Economic Losses. Milk price was calculated as the average milk price received across the US during the previous 5 years (2017–2021) (USD 0.35/kg, USDA-ERS). Feed cost was calculated as the average feed cost per kg of milk produced during the same time period (USD 0.19/kg of milk, USDA-ERS). The marginal milk price was USD 0.16/kg. We assumed a farm with 1000 lactating cows, a calving interval of 395 days, and a dry period of 60 days.

The difference in milk production (kg/week) between cows on farms that bunched relative to those that did not bunch was multiplied by the marginal milk price. Similarly, the difference in milk production from cows in farms with zero stable flies/cow leg, or farms with a higher mean stable flies/cow leg, was multiplied by the marginal milk price. The milk losses were summarized per week, as the bunching in our study was recorded weekly. To calculate the economic losses for the five study counties, we calculated the weekly percentage of dairies in the region that had bunching events during the bunching season (Figure 3). Using USDA-NASS (2017), we estimated that there were 476 dairies housing 959,245 lactating cows in the five counties (number of dairies/average number of lactating cows per farm, per county: 34/1942 in Madera, 41/2844 in Kern, 65/1581 in Fresno, 101/1717 in Kings, and 235/2129 in Tulare). We then multiplied the number of dairies in each county by the percentage of dairies with bunching events per week and multiplied by the estimated losses per week to obtain the total economic losses due to the drop in milk production during the bunching season.

Stochastic analysis. Differences in the losses associated with cow bunching under varying input values were estimated using stochastic Monte Carlo simulation models using @Risk software (version 8.2, Palisade Corp., Ithaca, NY, USA). Simulations were run and recorded for 10,000 iterations with replacement. To run these models, the variables temperature, relative humidity, milk price, feed cost, and the percentage of pens that bunched per farm within each week were considered stochastic, i.e., an estimated variation was introduced for every iteration. The distributions used for each variable are presented in

Table 3. Stochastic inputs, their distribution, and parameters used to estimate economic losses associated with cow bunching or stable fly activity.

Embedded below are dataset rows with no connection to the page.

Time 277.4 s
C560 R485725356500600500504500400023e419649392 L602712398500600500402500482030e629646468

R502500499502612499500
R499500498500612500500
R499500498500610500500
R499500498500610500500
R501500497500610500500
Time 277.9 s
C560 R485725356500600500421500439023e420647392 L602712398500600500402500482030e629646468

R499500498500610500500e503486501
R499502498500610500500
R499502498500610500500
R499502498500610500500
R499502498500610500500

Variable	Distribution	Parameters
Temperature (°F)	Normal	Average, std = Figure 1
Relative humidity	Normal	Average, std = Figure 1
Percentage of pens that bunch (average per week)	Normal	Average, std = Figure 2
Number of flies (mean leg count per cow)	Pert	Min, most likely, max = Figure 3
Milk price (USD/kg)	Normal	Average = 0.35, std = 0.02
Feed price (USD/kg of milk)	Normal	Average = 0.19, std = 0.01

.

3. Results

3.1. Milk Loss Associated with Cow Bunching and Stable Fly Activity on a California Dairy

3.1.1. Descriptive Statistics

The milk production and bunching behavior were recorded for 1073 cows that spent at least 9 weeks in the study from 3 May until 26 July, with a total of 12,262 observations. Cows were divided according to their parity into first lactation (451 cows), second lactation (323 cows), and third lactation or greater (299 cows). The mean (±SE) milk production was 34.90 kg/day (±0.097) for the first lactation heifers, 42.33 kg/day (±0.186) for second lactation, and 43.57 kg/day (±0.205) for cows of third lactation or greater.

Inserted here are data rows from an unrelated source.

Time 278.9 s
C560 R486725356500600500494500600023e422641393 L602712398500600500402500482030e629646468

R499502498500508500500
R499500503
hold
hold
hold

3.1.2. Association Between Cow Bunching and Milk Production

Results of the mixed-effects regression model on the association between cow bunching and milk production are presented in Table 1. Cows in pens with bunching were associated with a significant reduction in milk production of 0.45 kg/cow/day (p-value < 0.01) in comparison to cows in pens without bunching after accounting for parity, month, THI, and DIM. Multiparous cows had a significantly higher daily milk production (5.07 kg for lactation 2 and 7.25 kg for lactation ≥ 3, p-value < 0.01) in comparison to first-lactation heifers. Cows produce significantly more milk, 1.09 kg/day in May and 1.72 kg/day in June, in comparison to July (p-value < 0.01). THI > 78 was significantly associated with lower daily milk yield (−0.69 kg when THI >78–89 and −4.70 kg when THI > 89–98) in comparison to THI < 72, while there was a significantly higher daily milk yield of 0.92 kg when THI was between 72 and 78 in comparison to THI < 72 (p-value < 0.01).

3.1.3. Association Between Stable Fly Activity and Milk Production

Results of the mixed-effects regression model on the association between stable fly activity and milk production are presented in Table 2. Mean morning (9:00–11:00 am) stable fly activity of one stable fly/cow leg was associated with a significant reduction in milk production of 0.6 kg/cow/day (p-value < 0.01) after accounting for parity, month, THI, and DIM. Multiparous cows had a significantly higher daily milk production (6.32 kg for lactation 2 and 7.70 kg for lactation ≥ 3, p-value < 0.01) in comparison to first-lactation heifers. Cows produce significantly higher milk, 3.12 kg/day in May and 2.50 kg/day in June, in comparison to July (p-value < 0.01). The temperature humidity index was significantly associated with lower daily milk yield (- 0.80 kg when THI > 78–89 and −3.38 kg when THI > 89–98) in comparison to THI < 72, while there was a significantly greater daily milk yield of 1.66 kg when THI was between 72 and 78 in comparison to <72 (p-value < 0.01).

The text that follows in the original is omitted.